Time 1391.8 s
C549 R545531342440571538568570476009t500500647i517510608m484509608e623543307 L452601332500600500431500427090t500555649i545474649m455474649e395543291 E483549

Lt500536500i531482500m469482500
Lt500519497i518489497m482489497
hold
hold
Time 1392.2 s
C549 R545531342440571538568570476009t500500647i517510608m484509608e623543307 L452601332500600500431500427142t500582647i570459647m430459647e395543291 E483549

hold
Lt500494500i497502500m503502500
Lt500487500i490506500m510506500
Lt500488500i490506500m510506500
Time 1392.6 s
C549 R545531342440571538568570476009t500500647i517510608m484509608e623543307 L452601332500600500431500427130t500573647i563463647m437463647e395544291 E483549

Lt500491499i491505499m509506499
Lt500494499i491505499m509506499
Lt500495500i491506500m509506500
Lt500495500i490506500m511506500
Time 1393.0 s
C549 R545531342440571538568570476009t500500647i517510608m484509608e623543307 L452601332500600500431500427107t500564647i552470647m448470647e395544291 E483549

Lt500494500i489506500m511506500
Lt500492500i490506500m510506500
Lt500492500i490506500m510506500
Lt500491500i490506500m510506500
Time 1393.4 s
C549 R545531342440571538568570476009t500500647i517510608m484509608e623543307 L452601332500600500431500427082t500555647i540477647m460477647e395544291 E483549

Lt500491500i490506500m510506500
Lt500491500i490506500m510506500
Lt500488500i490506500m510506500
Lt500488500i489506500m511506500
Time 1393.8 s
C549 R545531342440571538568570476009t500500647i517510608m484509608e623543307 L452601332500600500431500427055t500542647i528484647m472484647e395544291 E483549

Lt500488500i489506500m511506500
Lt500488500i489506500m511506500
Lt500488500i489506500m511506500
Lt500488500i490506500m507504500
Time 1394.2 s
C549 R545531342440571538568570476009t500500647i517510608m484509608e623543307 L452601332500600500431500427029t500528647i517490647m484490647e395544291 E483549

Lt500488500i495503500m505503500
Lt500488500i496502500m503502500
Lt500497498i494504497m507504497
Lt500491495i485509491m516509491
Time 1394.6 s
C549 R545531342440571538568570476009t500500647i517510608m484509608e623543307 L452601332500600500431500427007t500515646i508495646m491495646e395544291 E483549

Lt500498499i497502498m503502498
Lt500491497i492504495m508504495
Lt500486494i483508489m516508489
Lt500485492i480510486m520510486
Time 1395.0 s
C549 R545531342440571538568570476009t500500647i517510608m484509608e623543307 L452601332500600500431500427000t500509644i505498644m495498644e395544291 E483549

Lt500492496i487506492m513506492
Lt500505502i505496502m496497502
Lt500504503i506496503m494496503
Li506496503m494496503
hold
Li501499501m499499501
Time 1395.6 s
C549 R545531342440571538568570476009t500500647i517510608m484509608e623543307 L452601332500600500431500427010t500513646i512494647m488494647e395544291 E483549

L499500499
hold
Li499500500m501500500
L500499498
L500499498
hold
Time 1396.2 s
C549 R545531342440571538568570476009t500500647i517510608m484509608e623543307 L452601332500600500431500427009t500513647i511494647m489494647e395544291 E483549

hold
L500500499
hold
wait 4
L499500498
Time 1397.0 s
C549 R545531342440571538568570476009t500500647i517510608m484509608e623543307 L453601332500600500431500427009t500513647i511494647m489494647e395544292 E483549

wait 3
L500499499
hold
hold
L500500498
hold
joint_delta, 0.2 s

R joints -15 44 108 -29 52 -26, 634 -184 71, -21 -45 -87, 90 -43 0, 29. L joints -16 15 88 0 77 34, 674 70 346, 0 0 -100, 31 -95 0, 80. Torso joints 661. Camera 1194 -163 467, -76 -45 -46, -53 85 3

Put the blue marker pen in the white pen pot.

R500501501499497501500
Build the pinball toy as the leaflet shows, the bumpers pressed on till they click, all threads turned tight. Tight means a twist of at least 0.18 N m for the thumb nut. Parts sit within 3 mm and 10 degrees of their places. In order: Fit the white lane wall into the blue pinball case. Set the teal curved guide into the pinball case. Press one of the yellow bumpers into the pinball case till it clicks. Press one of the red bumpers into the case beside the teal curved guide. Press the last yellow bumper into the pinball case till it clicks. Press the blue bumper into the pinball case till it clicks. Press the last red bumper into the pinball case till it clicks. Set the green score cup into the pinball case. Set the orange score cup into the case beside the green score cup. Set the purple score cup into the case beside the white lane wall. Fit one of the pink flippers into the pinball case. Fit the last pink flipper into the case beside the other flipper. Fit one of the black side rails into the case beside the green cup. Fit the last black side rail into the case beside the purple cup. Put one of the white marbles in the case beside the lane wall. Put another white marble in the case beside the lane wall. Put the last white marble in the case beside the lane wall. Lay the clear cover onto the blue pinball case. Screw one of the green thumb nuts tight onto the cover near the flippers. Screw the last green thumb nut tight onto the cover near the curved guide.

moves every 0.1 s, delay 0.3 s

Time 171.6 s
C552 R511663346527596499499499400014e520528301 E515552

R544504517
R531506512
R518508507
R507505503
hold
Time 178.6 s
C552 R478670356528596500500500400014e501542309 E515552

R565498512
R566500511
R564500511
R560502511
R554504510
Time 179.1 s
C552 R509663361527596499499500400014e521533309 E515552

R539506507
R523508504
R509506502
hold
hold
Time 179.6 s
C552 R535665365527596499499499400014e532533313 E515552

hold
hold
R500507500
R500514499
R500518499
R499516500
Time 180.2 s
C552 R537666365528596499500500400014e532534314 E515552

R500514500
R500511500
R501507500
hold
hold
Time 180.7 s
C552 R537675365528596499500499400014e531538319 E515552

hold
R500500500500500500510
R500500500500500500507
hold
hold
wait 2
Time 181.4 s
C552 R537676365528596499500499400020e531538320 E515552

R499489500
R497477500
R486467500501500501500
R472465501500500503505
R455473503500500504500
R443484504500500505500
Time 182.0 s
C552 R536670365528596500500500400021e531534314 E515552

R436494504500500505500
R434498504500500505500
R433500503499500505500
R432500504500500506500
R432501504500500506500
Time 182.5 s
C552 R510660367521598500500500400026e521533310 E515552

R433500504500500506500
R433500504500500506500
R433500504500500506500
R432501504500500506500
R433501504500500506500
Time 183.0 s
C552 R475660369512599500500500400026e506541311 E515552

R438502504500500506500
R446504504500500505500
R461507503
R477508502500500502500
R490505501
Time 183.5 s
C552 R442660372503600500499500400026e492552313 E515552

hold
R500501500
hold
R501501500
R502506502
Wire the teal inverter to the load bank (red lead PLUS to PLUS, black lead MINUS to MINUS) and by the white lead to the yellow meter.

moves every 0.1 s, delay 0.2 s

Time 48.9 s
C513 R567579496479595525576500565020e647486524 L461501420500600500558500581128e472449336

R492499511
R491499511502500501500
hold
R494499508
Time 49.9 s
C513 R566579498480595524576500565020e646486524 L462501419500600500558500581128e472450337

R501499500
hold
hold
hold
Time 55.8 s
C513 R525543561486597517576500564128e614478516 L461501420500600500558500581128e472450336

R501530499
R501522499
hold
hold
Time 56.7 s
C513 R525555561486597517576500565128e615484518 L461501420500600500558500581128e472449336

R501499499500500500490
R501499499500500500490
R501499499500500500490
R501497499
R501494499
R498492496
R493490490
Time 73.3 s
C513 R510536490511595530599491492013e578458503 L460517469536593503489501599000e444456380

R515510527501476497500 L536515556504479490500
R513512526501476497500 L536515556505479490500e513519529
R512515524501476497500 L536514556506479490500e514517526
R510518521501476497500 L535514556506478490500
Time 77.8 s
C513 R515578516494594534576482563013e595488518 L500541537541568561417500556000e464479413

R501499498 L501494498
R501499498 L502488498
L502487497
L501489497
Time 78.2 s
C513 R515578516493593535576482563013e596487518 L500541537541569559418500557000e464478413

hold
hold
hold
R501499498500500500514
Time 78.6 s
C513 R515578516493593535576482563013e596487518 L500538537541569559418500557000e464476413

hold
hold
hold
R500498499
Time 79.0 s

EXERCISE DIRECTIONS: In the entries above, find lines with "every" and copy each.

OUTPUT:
moves every 0.1 s, delay 0.3 s
moves every 0.1 s, delay 0.2 s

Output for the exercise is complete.